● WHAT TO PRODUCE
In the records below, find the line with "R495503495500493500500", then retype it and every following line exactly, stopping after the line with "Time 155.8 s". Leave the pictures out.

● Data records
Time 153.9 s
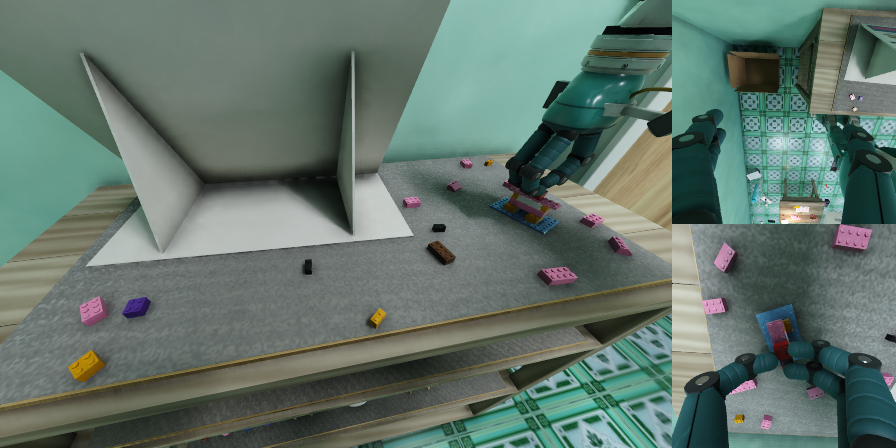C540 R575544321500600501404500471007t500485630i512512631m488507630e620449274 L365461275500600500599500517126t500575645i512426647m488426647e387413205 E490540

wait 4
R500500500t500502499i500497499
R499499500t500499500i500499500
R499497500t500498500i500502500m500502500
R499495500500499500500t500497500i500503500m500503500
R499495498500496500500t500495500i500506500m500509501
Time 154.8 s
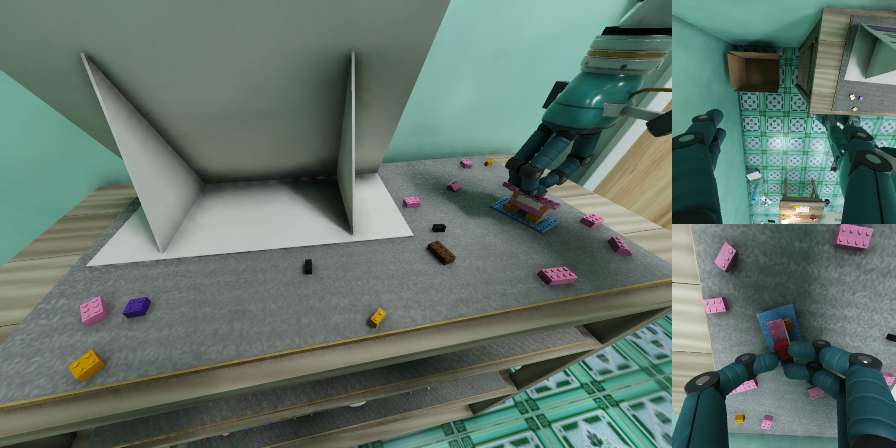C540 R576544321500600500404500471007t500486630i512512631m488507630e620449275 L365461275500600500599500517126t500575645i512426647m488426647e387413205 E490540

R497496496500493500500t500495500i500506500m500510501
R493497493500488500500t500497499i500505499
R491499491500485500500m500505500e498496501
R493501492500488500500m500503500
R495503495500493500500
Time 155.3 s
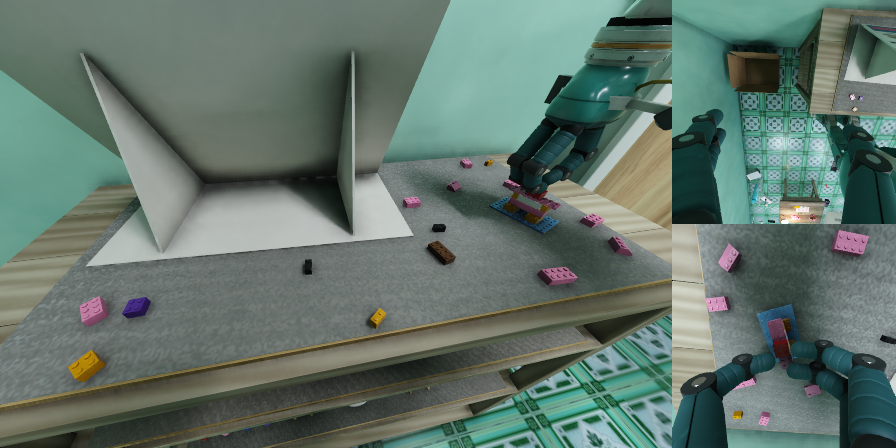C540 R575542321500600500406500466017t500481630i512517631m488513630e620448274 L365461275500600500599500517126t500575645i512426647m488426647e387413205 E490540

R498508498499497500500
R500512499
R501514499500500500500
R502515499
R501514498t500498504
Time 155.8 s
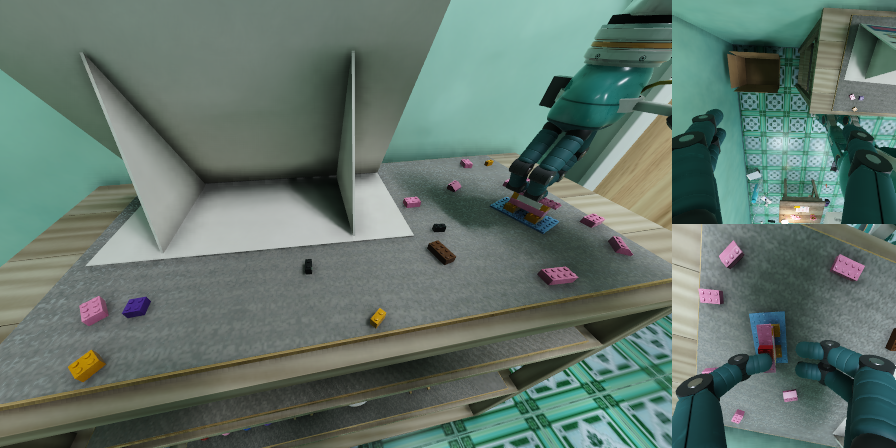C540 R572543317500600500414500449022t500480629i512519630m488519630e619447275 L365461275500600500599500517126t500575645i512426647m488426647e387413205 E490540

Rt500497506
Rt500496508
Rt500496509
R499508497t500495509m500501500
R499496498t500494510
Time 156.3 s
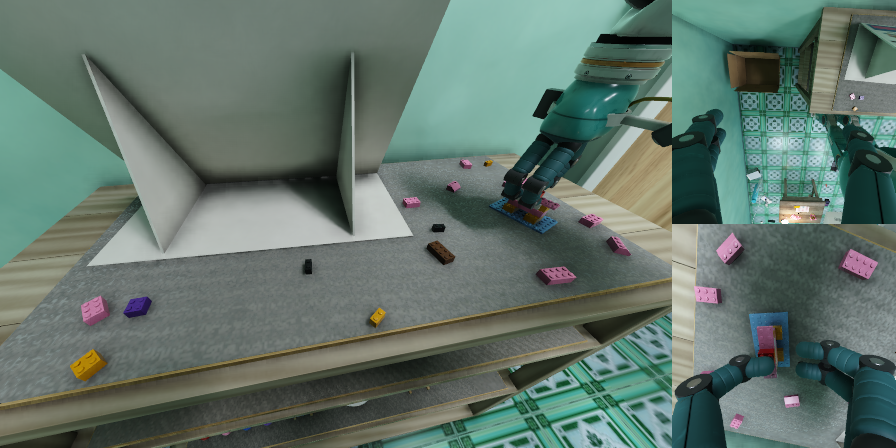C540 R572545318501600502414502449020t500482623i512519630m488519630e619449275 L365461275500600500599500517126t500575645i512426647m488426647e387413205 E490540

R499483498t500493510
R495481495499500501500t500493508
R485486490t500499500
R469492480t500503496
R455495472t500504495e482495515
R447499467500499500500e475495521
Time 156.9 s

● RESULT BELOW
R495503495500493500500
Time 155.3 s
C540 R575542321500600500406500466017t500481630i512517631m488513630e620448274 L365461275500600500599500517126t500575645i512426647m488426647e387413205 E490540

R498508498499497500500
R500512499
R501514499500500500500
R502515499
R501514498t500498504
Time 155.8 s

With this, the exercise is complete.